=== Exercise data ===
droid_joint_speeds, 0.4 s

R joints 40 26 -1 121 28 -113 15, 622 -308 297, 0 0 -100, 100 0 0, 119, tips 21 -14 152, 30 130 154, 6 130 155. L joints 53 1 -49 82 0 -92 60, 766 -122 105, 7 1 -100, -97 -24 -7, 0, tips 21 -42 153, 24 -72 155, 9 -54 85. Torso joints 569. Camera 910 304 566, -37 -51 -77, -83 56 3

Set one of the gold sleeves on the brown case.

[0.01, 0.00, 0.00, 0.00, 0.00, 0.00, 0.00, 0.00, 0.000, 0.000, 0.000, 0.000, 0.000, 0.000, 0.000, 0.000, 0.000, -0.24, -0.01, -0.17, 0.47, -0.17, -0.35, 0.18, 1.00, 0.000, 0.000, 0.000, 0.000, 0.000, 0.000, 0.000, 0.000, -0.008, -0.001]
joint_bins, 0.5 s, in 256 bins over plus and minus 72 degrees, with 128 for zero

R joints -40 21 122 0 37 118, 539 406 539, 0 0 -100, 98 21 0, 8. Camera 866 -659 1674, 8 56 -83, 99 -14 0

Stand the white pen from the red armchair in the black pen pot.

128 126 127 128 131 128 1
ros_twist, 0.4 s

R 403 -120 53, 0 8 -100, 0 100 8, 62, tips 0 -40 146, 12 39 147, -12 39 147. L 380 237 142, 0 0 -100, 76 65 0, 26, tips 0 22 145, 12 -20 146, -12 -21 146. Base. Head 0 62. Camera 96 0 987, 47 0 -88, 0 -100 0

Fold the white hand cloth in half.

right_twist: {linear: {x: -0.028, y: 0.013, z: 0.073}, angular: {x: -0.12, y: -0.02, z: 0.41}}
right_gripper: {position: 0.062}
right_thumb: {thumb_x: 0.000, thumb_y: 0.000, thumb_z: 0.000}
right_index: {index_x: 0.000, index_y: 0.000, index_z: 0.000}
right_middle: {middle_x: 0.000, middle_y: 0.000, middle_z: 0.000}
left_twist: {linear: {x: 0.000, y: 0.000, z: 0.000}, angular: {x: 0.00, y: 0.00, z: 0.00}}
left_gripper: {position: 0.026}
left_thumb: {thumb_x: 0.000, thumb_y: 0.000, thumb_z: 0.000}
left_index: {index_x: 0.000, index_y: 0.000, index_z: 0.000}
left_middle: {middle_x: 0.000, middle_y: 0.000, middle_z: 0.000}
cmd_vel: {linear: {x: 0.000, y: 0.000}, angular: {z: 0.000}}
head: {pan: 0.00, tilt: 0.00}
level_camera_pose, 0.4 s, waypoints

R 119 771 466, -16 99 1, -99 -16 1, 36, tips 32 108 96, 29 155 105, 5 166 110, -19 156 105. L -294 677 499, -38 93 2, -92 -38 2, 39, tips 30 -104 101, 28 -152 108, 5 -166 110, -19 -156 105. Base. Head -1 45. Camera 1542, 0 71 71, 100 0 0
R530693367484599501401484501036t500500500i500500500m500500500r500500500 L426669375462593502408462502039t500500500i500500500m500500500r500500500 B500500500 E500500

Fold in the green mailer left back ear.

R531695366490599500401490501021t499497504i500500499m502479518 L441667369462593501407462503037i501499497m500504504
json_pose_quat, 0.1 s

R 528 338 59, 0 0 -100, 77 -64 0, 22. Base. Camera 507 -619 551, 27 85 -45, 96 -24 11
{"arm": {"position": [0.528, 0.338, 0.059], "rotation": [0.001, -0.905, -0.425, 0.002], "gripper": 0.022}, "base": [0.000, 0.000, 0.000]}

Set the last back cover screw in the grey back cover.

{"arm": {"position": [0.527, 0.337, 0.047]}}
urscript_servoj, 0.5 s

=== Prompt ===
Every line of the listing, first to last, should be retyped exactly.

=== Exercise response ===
droid_joint_speeds, 0.4 s

R joints 40 26 -1 121 28 -113 15, 622 -308 297, 0 0 -100, 100 0 0, 119, tips 21 -14 152, 30 130 154, 6 130 155. L joints 53 1 -49 82 0 -92 60, 766 -122 105, 7 1 -100, -97 -24 -7, 0, tips 21 -42 153, 24 -72 155, 9 -54 85. Torso joints 569. Camera 910 304 566, -37 -51 -77, -83 56 3

Set one of the gold sleeves on the brown case.

[0.01, 0.00, 0.00, 0.00, 0.00, 0.00, 0.00, 0.00, 0.000, 0.000, 0.000, 0.000, 0.000, 0.000, 0.000, 0.000, 0.000, -0.24, -0.01, -0.17, 0.47, -0.17, -0.35, 0.18, 1.00, 0.000, 0.000, 0.000, 0.000, 0.000, 0.000, 0.000, 0.000, -0.008, -0.001]
joint_bins, 0.5 s, in 256 bins over plus and minus 72 degrees, with 128 for zero

R joints -40 21 122 0 37 118, 539 406 539, 0 0 -100, 98 21 0, 8. Camera 866 -659 1674, 8 56 -83, 99 -14 0

Stand the white pen from the red armchair in the black pen pot.

128 126 127 128 131 128 1
ros_twist, 0.4 s

R 403 -120 53, 0 8 -100, 0 100 8, 62, tips 0 -40 146, 12 39 147, -12 39 147. L 380 237 142, 0 0 -100, 76 65 0, 26, tips 0 22 145, 12 -20 146, -12 -21 146. Base. Head 0 62. Camera 96 0 987, 47 0 -88, 0 -100 0

Fold the white hand cloth in half.

right_twist: {linear: {x: -0.028, y: 0.013, z: 0.073}, angular: {x: -0.12, y: -0.02, z: 0.41}}
right_gripper: {position: 0.062}
right_thumb: {thumb_x: 0.000, thumb_y: 0.000, thumb_z: 0.000}
right_index: {index_x: 0.000, index_y: 0.000, index_z: 0.000}
right_middle: {middle_x: 0.000, middle_y: 0.000, middle_z: 0.000}
left_twist: {linear: {x: 0.000, y: 0.000, z: 0.000}, angular: {x: 0.00, y: 0.00, z: 0.00}}
left_gripper: {position: 0.026}
left_thumb: {thumb_x: 0.000, thumb_y: 0.000, thumb_z: 0.000}
left_index: {index_x: 0.000, index_y: 0.000, index_z: 0.000}
left_middle: {middle_x: 0.000, middle_y: 0.000, middle_z: 0.000}
cmd_vel: {linear: {x: 0.000, y: 0.000}, angular: {z: 0.000}}
head: {pan: 0.00, tilt: 0.00}
level_camera_pose, 0.4 s, waypoints

R 119 771 466, -16 99 1, -99 -16 1, 36, tips 32 108 96, 29 155 105, 5 166 110, -19 156 105. L -294 677 499, -38 93 2, -92 -38 2, 39, tips 30 -104 101, 28 -152 108, 5 -166 110, -19 -156 105. Base. Head -1 45. Camera 1542, 0 71 71, 100 0 0
R530693367484599501401484501036t500500500i500500500m500500500r500500500 L426669375462593502408462502039t500500500i500500500m500500500r500500500 B500500500 E500500

Fold in the green mailer left back ear.

R531695366490599500401490501021t499497504i500500499m502479518 L441667369462593501407462503037i501499497m500504504
json_pose_quat, 0.1 s

R 528 338 59, 0 0 -100, 77 -64 0, 22. Base. Camera 507 -619 551, 27 85 -45, 96 -24 11
{"arm": {"position": [0.528, 0.338, 0.059], "rotation": [0.001, -0.905, -0.425, 0.002], "gripper": 0.022}, "base": [0.000, 0.000, 0.000]}

Set the last back cover screw in the grey back cover.

{"arm": {"position": [0.527, 0.337, 0.047]}}
urscript_servoj, 0.5 s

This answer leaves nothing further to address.